Thursday, 6 December 2012

The First Biography of Bishop Budka

Bishop Budka, Fathers Jean and Bala.
Sifton, January 1913

In such a situation the responsibility before God and history is great.
– Budka to Cardinal Sincero, 14 January 1928

One-hundred years ago, on Friday, 6 December 1912, Bishop Nykyta Budka arrived in Canada.  He and his two priest companions, Lev Sembratovych and Yosyf Bala, had boarded the Canadian Pacific ship Empress of Britain at Liverpool, England, on 29 November and after a rough Atlantic crossing the ship docked at the port of Halifax, Nova Scotia, one week later.  

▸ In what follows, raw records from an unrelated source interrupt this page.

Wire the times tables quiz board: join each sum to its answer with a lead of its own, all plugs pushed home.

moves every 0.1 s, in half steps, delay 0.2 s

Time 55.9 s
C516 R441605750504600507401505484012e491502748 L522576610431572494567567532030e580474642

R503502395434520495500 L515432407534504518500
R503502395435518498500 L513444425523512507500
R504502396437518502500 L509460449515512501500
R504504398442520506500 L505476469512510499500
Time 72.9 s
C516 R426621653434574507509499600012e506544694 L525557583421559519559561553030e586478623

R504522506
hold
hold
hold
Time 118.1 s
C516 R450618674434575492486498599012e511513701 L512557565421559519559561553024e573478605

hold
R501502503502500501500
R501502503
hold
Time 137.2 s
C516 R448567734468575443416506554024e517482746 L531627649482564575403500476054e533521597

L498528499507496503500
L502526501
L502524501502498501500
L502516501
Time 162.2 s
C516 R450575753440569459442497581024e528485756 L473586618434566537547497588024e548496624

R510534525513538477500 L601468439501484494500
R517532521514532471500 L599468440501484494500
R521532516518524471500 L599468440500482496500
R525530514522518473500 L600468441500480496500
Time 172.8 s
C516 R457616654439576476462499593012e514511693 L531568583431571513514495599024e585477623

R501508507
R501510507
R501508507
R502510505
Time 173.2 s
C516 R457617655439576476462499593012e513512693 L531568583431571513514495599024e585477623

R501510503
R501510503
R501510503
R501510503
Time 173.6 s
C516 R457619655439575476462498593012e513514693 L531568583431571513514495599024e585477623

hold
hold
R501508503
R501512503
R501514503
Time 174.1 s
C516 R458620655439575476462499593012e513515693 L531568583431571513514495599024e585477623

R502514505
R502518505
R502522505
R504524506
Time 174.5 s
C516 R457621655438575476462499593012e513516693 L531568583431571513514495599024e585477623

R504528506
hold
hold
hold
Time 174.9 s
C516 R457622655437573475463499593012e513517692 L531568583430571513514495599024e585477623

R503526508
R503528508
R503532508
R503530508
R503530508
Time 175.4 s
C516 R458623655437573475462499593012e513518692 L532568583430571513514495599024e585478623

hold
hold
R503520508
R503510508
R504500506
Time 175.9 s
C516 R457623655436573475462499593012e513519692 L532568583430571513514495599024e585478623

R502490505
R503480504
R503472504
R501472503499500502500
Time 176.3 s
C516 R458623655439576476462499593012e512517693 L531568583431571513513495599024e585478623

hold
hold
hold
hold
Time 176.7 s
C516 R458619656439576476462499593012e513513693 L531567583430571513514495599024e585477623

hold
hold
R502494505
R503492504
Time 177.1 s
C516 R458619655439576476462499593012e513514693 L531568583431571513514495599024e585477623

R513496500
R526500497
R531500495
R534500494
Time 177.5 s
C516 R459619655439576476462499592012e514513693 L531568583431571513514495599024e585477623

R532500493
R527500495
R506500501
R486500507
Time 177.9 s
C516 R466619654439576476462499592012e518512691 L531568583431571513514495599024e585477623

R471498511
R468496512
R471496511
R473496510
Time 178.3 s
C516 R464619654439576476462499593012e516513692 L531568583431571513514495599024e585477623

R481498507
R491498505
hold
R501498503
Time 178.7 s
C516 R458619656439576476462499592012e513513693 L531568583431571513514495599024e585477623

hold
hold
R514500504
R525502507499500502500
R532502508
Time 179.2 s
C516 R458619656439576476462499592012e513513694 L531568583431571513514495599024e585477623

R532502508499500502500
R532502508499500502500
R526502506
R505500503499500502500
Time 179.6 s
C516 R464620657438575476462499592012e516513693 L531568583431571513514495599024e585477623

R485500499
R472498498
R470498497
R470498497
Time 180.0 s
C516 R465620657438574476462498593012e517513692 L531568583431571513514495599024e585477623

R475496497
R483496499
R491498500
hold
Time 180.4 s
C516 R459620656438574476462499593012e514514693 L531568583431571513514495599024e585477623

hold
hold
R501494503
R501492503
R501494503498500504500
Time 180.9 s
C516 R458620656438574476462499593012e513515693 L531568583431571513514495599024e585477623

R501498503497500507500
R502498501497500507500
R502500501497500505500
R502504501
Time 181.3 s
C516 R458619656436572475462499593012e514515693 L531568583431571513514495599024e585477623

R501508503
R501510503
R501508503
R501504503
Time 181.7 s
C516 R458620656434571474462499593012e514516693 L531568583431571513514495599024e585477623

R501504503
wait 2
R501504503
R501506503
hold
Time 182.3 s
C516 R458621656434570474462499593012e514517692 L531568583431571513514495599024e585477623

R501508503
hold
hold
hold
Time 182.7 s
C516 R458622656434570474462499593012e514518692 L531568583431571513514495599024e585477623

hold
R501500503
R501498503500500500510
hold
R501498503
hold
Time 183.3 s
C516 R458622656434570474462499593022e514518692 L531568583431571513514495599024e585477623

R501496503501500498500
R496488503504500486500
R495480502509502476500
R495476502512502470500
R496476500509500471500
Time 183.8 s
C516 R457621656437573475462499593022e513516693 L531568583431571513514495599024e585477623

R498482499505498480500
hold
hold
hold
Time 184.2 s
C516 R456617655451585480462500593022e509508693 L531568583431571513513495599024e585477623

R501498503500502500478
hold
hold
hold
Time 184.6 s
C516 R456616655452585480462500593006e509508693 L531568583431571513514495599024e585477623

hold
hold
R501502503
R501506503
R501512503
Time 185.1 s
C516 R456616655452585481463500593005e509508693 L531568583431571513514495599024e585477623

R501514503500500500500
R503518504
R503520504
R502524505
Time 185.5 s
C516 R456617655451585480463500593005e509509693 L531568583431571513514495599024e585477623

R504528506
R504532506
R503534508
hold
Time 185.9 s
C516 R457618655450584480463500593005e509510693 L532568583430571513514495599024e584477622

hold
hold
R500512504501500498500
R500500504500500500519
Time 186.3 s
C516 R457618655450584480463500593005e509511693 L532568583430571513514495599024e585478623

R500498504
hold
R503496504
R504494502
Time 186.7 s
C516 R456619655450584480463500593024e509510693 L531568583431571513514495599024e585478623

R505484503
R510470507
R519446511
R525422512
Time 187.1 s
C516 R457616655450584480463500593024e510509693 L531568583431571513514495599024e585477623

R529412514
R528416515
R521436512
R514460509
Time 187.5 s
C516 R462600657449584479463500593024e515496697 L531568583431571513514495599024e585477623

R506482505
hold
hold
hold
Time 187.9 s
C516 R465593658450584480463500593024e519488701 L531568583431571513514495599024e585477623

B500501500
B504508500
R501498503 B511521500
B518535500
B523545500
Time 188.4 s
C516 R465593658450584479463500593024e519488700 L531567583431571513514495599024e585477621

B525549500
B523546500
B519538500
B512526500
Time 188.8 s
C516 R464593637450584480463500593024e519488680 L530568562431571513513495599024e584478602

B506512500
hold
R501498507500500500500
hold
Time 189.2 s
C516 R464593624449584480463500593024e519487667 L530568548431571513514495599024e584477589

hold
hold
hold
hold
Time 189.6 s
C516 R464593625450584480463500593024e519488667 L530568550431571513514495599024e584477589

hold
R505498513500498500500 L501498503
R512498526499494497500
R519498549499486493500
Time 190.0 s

Only a few months before, in August, the Empress of Britain had been forced to return to port after colliding with a cargo vessel, and the Titanic had sunk off the coast of Newfoundland in April 1912.  Neither Budka nor Bala had ever travelled on an ocean liner and both became very sea-sick during the crossing. The experienced Sembratovych had been across the ocean several times, having served as a missionary in the United States and Canada since 1907.  He was the nephew of two Ukrainian Catholic metropolitans, Yosyf (1821–1900) and Sylvester (1836–1898), the latter having been made a cardinal in 1895.  Father Lev was acting as a guide and advisor to the new bishop whereas the recently-ordained Bala had accepted Budka's invitation to be his secretary.

Sembratovych and Budka,
Kolomya 1912
On Saturday, 7 December the Empress of Britain continued on to St. John, New Brunswick, where Budka and his companions disembarked.  They continued on to Montreal and celebrated their First Divine Liturgy on Canadian soil on Sunday, 8 December.  Bala went on to Winnipeg to prepare for the bishop's enthronement while Budka and Sembratovych visited Canadian church and civil dignitaries in Ottawa and Toronto.  They arrived in Winnipeg on 19 December, the feast of St. Nicholas the Wonderworker according to the Julian Calendar. Three days later, on Sunday, 22 December 1912, Bishop Budka was enthroned at St. Nicholas Ukrainian Catholic Church.

After only three months in Canada, in March 1913, Budka sent Sembratovych back to Austrian Galicia (western Ukraine) to recruit priests to serve in Canada.  A year later, in January 1914, Bala asked to return to his homeland in order to enter the religious life as a Redemptorist.  Bishop Budka reluctantly gave Bala permission to do so on condition that he would return to Canada upon completion of his noviciate training.  However, when the First World War broke out in August 1914, neither Bala nor Sembratovych were in a position to leave Austria-Hungary, let alone come to Canada, a country with which this Empire was at war. Following the War Father Sembratovych returned to serve in the United States, and Father Bala kept his promise and, returned to Canada to served in the Eastern-Rite Redemptorist missions.

After Bishop Budka's return to Ukraine in 1929 he was somewhat forgotten in Canada. Father Yosyf Bala, however, had not forgotten him. As works began to appear describing the bishop in a negative light, Canadian Ukrainian Catholics decided to tell another side of the story of their first hierarch. And who better to tell it than the only living eyewitness to the beginning of that mission, Budka's first secretary. In 1952 Bala published the first biography of Nykyta Budka entitled Перший Український Єпископ Канади Кир Никита Будка: В сороклітній ювілей оснування українсько-католицької ієрерхії в Канаді (The First Ukrainian Bishop of Canada Kyr Nykyta Budka: on the Fourtieth Anniversary of the Founding of the Ukrainian-Catholic Hierarchy in Canada).  This book is now available online.  In his biography Bala described their sea crossing, their arrival in Canada, and the many challenges of their first year of missionary labour among the Ukrainian immigrants. 

Until  now Bala's work, a mixture of hagiography and history, had remained the only biography of Bishop  Budka. In 1991 the Bishop Budka Council of the Knights of Columbus in Regina, Saskatchewan, released Bala's work in English (with other articles) in a volume entitled Pioneer Bishop: The Story of Bishop Nicetas Budka’s fifteen years in Canada.

A comprehensive historical biography is soon to be released by the Eparchy of Edmonton and Metropolitan Andrey Sheptytsky Institute.  It's title is God's Martyr, History's Witness: Blessed Nykyta Budka, the first Ukrainian Greek-Catholic Bishop of Canada.

Responsabilitas coram Deo et historia est in tali situatione magna.